Cobaan atas manusia – kadang berupa hukuman atas pelanggaran terhadap hukum dan atas dosa yang telah diperbuatnya. Kadang berupa pembersihan noda, dan kadang pula berupa pemuliaan maqam rohani manusia, yang baginya rahmat Tuhan semesta terkaruniakan sebelumnya, yang melalukannya dari bencana dengan kelembutan, sebab cobaan semacam itu tidak dimaksudkan untuk menghancurkan dan mencampakkannya ke dasar neraka, tapi, dengan begini, Allah mengujinya untuk dipilih dan mewujudkan darinya hakikat iman, mensucikannya dan bersih dari kesyirikan, kebanggaan diri, kemunafikan, dan membuat karunia, sebagai pahala baginya, dari berbagai pengetahuan, rahasia dan nur.

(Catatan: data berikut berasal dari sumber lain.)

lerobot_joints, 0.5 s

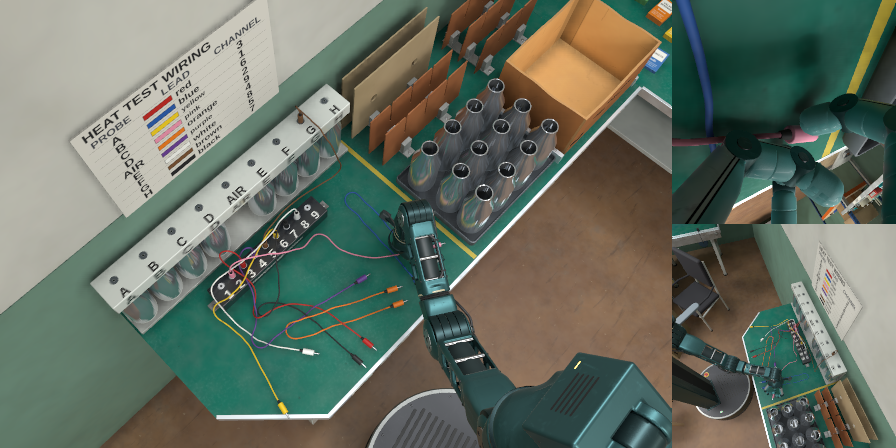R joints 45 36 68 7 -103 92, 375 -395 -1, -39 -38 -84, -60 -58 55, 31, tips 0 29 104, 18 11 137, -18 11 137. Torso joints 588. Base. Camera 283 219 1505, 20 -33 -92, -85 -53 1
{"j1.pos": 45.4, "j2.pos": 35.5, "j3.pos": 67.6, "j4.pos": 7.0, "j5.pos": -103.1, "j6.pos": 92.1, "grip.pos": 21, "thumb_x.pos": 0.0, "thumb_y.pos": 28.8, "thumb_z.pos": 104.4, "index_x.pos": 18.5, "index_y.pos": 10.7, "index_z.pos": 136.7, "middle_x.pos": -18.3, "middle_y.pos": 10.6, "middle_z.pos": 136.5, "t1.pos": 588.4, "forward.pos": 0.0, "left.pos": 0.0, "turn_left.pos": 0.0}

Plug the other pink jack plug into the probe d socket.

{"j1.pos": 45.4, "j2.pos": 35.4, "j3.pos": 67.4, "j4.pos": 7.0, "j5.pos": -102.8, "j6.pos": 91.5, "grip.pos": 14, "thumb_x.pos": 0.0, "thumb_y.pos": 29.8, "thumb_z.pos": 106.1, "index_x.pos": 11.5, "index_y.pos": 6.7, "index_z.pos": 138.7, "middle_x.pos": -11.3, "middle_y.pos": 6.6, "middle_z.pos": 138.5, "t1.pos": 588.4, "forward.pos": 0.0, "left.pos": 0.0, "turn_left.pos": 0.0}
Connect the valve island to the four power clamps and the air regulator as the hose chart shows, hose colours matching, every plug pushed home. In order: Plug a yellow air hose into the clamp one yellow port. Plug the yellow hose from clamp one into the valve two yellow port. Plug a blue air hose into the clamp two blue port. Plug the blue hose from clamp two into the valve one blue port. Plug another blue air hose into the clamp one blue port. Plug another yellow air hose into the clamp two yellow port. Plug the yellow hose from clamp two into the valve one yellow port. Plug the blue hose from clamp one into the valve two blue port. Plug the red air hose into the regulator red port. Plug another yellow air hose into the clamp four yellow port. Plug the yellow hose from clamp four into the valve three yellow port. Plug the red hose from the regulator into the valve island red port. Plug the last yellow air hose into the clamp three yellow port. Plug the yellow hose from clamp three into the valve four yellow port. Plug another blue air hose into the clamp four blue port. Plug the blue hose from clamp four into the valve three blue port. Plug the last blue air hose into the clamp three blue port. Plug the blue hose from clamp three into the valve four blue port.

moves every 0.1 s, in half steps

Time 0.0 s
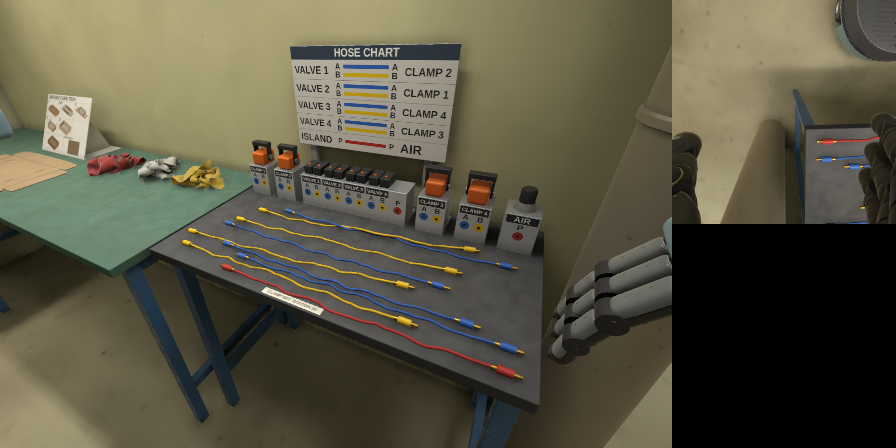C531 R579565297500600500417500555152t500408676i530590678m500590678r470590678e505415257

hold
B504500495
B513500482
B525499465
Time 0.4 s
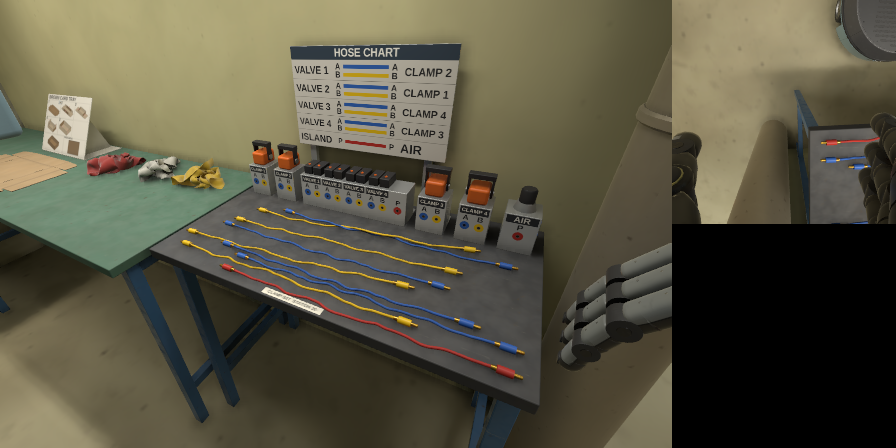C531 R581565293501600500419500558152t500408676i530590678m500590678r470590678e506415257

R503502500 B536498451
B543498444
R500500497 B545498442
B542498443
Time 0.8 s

Nah, bila orang ini menjadi bersih rohani dan jasmani, dan hatinya menjadi suci, berarti Ia telah memilihnya di dunia ini dan di akhirat – di dunia ini yakni melalui hatinya, sedang di akhirat yakni melalui jasmaninya. Maka segala bencana menjadi pencuci noda kesyirikan dan pemutus hubungan dengan manusia, sarana duniawi dan dambaan-dambaan, dan menjadi pelebur kesombongan, ketamakan dan harapan akan imbalan syurga atas penunaian perintah-perintah.
Cobaan yang berupa hukuman menunjukkan adanya kekurang sabaran atas cobaan-cobaan ini, dengan mengaduh dan mengeluh kepada orang. Cobaan yang berupa penyucian dan penyirnaan kelemahan menunjukkan maujudnya kesabaran, ketak-mengeluhan kepada sahabat dan tetangga, penunaian perintah-perintah, ketak engganan dan kepatuhan. Cobaan yang berupa pemuliaan maqam menunjukkan adanya keridhaan, kedamaian dengan kehendak Allah, Tuhan bumi dan langit, dan penafian diri sepenuhnya dalam cobaan ini, hingga saat berlalunya.